The reception history in film that I saw in Lyons paper is anathema to me. The vengeance of Psalm 137 behind me, I cannot see in it a justification for ultra violence à la Clockwork Orange. This is not the righteousness of God. Just because it seems to be reception history, that does not mean it is right. So what is Revelation doing with this text from psalm 137? It is putting it in its only possible context, the sacrifice of the Lamb whose life is given for the life of the world.
The one who said these words saves psalm 137 for his revelation to John. What shall I do with it in this context? I will not receive it as justifying a war of vengeance even though I might know and understand such thoughts.

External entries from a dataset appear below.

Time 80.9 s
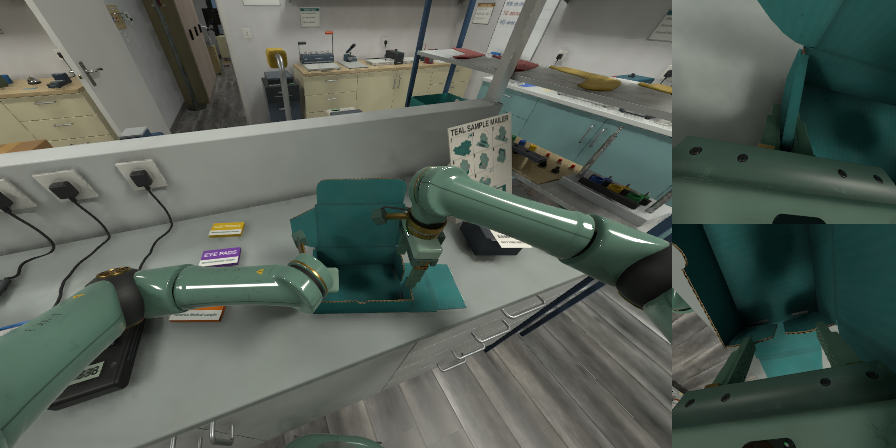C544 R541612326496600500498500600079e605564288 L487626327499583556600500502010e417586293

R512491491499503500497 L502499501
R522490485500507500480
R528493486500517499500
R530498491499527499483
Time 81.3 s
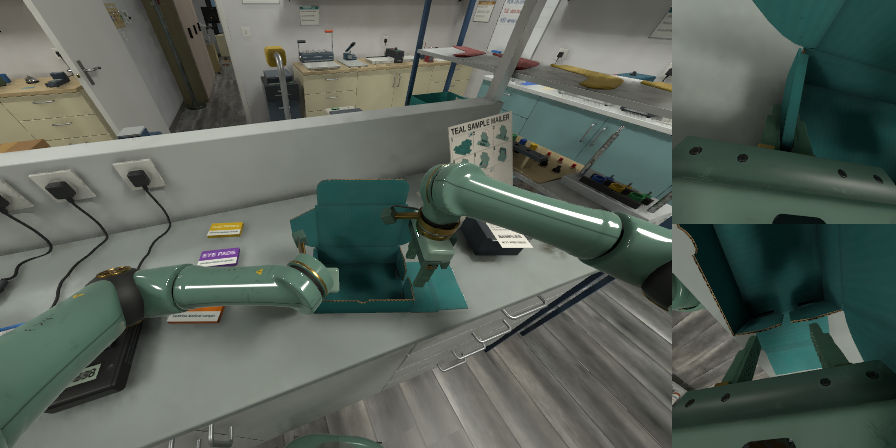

My thoughts would not attribute a blessing of happiness to one who fulfills them as vengeance. There is no joy set before him with respect to vengeance. God takes no pleasure in the death of a sinner. It is too easy to allegorize as do Origen and Lewis - of course we can be in a place of confusion, but Babylon is destroyed. God has remembered her iniquities. (Revelation 18:5).

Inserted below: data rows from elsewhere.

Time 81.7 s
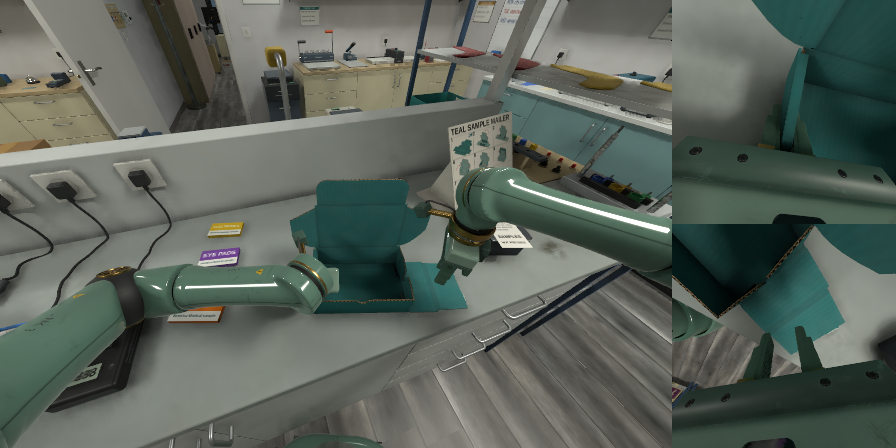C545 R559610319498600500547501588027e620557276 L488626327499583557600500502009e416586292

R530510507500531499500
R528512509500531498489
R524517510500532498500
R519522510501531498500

Remember is the keyword linking this passage in Revelation to psalms 70 and 38 with inscription 'to remember' and those that use the frame of remember like psalm 137. The poet asks God to remember Edom and Babylon. (strophe 3) The poet wishes a curse on himself if he should fail to remember Jerusalem. (strophe 2)
And each of us, chosen, whether we are Jerusalem, or Edom or Babylon, as we acknowledge our role as destroyer, and allow ourselves to be destroyed in the Lamb, we each will be blessed with that happiness that is written of in the psalm because we will know the resurrection that is equivalent to the restoration of Zion. Even the foxes are redeemed.